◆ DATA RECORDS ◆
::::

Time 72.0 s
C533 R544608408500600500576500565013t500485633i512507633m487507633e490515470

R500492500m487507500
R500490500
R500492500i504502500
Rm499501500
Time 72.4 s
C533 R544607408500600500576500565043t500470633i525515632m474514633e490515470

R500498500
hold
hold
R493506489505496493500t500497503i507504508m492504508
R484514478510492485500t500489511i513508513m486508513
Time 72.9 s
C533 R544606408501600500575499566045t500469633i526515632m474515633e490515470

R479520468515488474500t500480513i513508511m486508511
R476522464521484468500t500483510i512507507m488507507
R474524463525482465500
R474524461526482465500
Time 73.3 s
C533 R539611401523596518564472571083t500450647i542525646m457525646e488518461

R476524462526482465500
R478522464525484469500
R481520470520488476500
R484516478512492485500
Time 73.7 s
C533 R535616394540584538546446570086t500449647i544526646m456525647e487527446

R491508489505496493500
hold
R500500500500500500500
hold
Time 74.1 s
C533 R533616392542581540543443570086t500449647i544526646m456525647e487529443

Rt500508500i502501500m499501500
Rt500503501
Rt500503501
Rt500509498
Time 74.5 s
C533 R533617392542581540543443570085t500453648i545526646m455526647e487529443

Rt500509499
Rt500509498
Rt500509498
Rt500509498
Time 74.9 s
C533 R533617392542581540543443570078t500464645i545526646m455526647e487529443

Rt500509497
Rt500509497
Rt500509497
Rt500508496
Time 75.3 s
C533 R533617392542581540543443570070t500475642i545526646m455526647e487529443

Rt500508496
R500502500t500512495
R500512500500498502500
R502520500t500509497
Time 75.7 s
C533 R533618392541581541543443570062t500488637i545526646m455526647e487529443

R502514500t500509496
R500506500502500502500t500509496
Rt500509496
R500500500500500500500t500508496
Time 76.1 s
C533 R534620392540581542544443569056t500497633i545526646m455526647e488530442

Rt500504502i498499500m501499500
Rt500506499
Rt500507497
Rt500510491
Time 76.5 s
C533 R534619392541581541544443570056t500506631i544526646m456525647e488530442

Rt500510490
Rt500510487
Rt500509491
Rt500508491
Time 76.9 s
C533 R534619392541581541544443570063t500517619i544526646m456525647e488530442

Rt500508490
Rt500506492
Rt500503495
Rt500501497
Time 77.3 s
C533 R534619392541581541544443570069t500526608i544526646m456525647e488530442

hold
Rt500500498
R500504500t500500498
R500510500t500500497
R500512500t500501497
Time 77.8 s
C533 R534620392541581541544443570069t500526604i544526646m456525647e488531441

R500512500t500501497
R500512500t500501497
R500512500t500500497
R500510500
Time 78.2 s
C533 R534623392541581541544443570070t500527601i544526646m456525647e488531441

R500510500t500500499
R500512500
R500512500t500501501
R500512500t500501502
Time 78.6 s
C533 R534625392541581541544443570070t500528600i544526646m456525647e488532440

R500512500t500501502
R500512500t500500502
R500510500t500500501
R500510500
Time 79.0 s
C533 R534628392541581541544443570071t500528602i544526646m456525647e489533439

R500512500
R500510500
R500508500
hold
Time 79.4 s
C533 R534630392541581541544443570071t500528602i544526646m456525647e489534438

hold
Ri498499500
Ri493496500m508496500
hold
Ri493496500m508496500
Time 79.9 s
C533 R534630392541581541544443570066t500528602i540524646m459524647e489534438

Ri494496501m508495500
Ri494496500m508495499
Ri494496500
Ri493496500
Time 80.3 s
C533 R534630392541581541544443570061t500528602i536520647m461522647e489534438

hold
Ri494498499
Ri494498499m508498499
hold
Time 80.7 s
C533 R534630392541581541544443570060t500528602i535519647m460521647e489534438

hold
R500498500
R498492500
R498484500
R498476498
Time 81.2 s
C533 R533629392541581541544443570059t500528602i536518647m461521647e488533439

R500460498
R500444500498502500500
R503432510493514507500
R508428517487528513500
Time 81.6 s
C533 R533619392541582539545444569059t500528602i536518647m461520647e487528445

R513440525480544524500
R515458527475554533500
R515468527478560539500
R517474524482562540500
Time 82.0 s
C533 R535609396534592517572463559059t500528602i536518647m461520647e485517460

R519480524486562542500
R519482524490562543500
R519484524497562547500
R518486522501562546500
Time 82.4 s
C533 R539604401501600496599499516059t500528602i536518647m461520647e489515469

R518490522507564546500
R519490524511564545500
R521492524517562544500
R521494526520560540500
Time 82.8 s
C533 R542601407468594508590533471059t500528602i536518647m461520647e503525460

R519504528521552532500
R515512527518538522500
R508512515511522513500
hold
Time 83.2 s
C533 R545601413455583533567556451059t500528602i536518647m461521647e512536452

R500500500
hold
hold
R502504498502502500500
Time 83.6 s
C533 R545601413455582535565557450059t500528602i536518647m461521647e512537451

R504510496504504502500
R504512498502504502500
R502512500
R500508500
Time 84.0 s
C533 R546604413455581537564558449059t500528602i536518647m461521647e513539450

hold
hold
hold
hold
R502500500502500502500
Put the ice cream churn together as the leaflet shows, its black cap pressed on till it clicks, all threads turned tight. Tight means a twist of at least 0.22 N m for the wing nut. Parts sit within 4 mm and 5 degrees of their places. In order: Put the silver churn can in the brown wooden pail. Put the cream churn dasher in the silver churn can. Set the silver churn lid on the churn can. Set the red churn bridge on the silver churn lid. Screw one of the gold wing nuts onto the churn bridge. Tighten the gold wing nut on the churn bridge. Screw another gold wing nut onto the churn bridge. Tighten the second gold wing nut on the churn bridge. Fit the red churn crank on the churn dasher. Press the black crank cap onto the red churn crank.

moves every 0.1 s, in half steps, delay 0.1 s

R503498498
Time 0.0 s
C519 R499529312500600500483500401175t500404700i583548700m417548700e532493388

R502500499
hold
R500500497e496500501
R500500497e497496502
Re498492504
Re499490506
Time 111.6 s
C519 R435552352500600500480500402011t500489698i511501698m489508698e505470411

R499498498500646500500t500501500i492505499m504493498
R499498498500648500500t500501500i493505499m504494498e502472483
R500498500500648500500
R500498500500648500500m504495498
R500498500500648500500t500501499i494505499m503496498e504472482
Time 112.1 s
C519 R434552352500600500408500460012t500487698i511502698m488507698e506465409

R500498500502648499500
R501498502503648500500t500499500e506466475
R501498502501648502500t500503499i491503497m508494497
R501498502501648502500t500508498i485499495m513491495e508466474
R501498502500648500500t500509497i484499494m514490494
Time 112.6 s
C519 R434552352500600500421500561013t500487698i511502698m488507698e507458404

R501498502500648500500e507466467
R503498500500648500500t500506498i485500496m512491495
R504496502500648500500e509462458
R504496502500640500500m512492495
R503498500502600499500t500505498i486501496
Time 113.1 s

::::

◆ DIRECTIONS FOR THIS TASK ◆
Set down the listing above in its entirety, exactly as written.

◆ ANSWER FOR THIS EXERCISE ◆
Time 72.0 s
C533 R544608408500600500576500565013t500485633i512507633m487507633e490515470

R500492500m487507500
R500490500
R500492500i504502500
Rm499501500
Time 72.4 s
C533 R544607408500600500576500565043t500470633i525515632m474514633e490515470

R500498500
hold
hold
R493506489505496493500t500497503i507504508m492504508
R484514478510492485500t500489511i513508513m486508513
Time 72.9 s
C533 R544606408501600500575499566045t500469633i526515632m474515633e490515470

R479520468515488474500t500480513i513508511m486508511
R476522464521484468500t500483510i512507507m488507507
R474524463525482465500
R474524461526482465500
Time 73.3 s
C533 R539611401523596518564472571083t500450647i542525646m457525646e488518461

R476524462526482465500
R478522464525484469500
R481520470520488476500
R484516478512492485500
Time 73.7 s
C533 R535616394540584538546446570086t500449647i544526646m456525647e487527446

R491508489505496493500
hold
R500500500500500500500
hold
Time 74.1 s
C533 R533616392542581540543443570086t500449647i544526646m456525647e487529443

Rt500508500i502501500m499501500
Rt500503501
Rt500503501
Rt500509498
Time 74.5 s
C533 R533617392542581540543443570085t500453648i545526646m455526647e487529443

Rt500509499
Rt500509498
Rt500509498
Rt500509498
Time 74.9 s
C533 R533617392542581540543443570078t500464645i545526646m455526647e487529443

Rt500509497
Rt500509497
Rt500509497
Rt500508496
Time 75.3 s
C533 R533617392542581540543443570070t500475642i545526646m455526647e487529443

Rt500508496
R500502500t500512495
R500512500500498502500
R502520500t500509497
Time 75.7 s
C533 R533618392541581541543443570062t500488637i545526646m455526647e487529443

R502514500t500509496
R500506500502500502500t500509496
Rt500509496
R500500500500500500500t500508496
Time 76.1 s
C533 R534620392540581542544443569056t500497633i545526646m455526647e488530442

Rt500504502i498499500m501499500
Rt500506499
Rt500507497
Rt500510491
Time 76.5 s
C533 R534619392541581541544443570056t500506631i544526646m456525647e488530442

Rt500510490
Rt500510487
Rt500509491
Rt500508491
Time 76.9 s
C533 R534619392541581541544443570063t500517619i544526646m456525647e488530442

Rt500508490
Rt500506492
Rt500503495
Rt500501497
Time 77.3 s
C533 R534619392541581541544443570069t500526608i544526646m456525647e488530442

hold
Rt500500498
R500504500t500500498
R500510500t500500497
R500512500t500501497
Time 77.8 s
C533 R534620392541581541544443570069t500526604i544526646m456525647e488531441

R500512500t500501497
R500512500t500501497
R500512500t500500497
R500510500
Time 78.2 s
C533 R534623392541581541544443570070t500527601i544526646m456525647e488531441

R500510500t500500499
R500512500
R500512500t500501501
R500512500t500501502
Time 78.6 s
C533 R534625392541581541544443570070t500528600i544526646m456525647e488532440

R500512500t500501502
R500512500t500500502
R500510500t500500501
R500510500
Time 79.0 s
C533 R534628392541581541544443570071t500528602i544526646m456525647e489533439

R500512500
R500510500
R500508500
hold
Time 79.4 s
C533 R534630392541581541544443570071t500528602i544526646m456525647e489534438

hold
Ri498499500
Ri493496500m508496500
hold
Ri493496500m508496500
Time 79.9 s
C533 R534630392541581541544443570066t500528602i540524646m459524647e489534438

Ri494496501m508495500
Ri494496500m508495499
Ri494496500
Ri493496500
Time 80.3 s
C533 R534630392541581541544443570061t500528602i536520647m461522647e489534438

hold
Ri494498499
Ri494498499m508498499
hold
Time 80.7 s
C533 R534630392541581541544443570060t500528602i535519647m460521647e489534438

hold
R500498500
R498492500
R498484500
R498476498
Time 81.2 s
C533 R533629392541581541544443570059t500528602i536518647m461521647e488533439

R500460498
R500444500498502500500
R503432510493514507500
R508428517487528513500
Time 81.6 s
C533 R533619392541582539545444569059t500528602i536518647m461520647e487528445

R513440525480544524500
R515458527475554533500
R515468527478560539500
R517474524482562540500
Time 82.0 s
C533 R535609396534592517572463559059t500528602i536518647m461520647e485517460

R519480524486562542500
R519482524490562543500
R519484524497562547500
R518486522501562546500
Time 82.4 s
C533 R539604401501600496599499516059t500528602i536518647m461520647e489515469

R518490522507564546500
R519490524511564545500
R521492524517562544500
R521494526520560540500
Time 82.8 s
C533 R542601407468594508590533471059t500528602i536518647m461520647e503525460

R519504528521552532500
R515512527518538522500
R508512515511522513500
hold
Time 83.2 s
C533 R545601413455583533567556451059t500528602i536518647m461521647e512536452

R500500500
hold
hold
R502504498502502500500
Time 83.6 s
C533 R545601413455582535565557450059t500528602i536518647m461521647e512537451

R504510496504504502500
R504512498502504502500
R502512500
R500508500
Time 84.0 s
C533 R546604413455581537564558449059t500528602i536518647m461521647e513539450

hold
hold
hold
hold
R502500500502500502500
Put the ice cream churn together as the leaflet shows, its black cap pressed on till it clicks, all threads turned tight. Tight means a twist of at least 0.22 N m for the wing nut. Parts sit within 4 mm and 5 degrees of their places. In order: Put the silver churn can in the brown wooden pail. Put the cream churn dasher in the silver churn can. Set the silver churn lid on the churn can. Set the red churn bridge on the silver churn lid. Screw one of the gold wing nuts onto the churn bridge. Tighten the gold wing nut on the churn bridge. Screw another gold wing nut onto the churn bridge. Tighten the second gold wing nut on the churn bridge. Fit the red churn crank on the churn dasher. Press the black crank cap onto the red churn crank.

moves every 0.1 s, in half steps, delay 0.1 s

R503498498
Time 0.0 s
C519 R499529312500600500483500401175t500404700i583548700m417548700e532493388

R502500499
hold
R500500497e496500501
R500500497e497496502
Re498492504
Re499490506
Time 111.6 s
C519 R435552352500600500480500402011t500489698i511501698m489508698e505470411

R499498498500646500500t500501500i492505499m504493498
R499498498500648500500t500501500i493505499m504494498e502472483
R500498500500648500500
R500498500500648500500m504495498
R500498500500648500500t500501499i494505499m503496498e504472482
Time 112.1 s
C519 R434552352500600500408500460012t500487698i511502698m488507698e506465409

R500498500502648499500
R501498502503648500500t500499500e506466475
R501498502501648502500t500503499i491503497m508494497
R501498502501648502500t500508498i485499495m513491495e508466474
R501498502500648500500t500509497i484499494m514490494
Time 112.6 s
C519 R434552352500600500421500561013t500487698i511502698m488507698e507458404

R501498502500648500500e507466467
R503498500500648500500t500506498i485500496m512491495
R504496502500648500500e509462458
R504496502500640500500m512492495
R503498500502600499500t500505498i486501496
Time 113.1 s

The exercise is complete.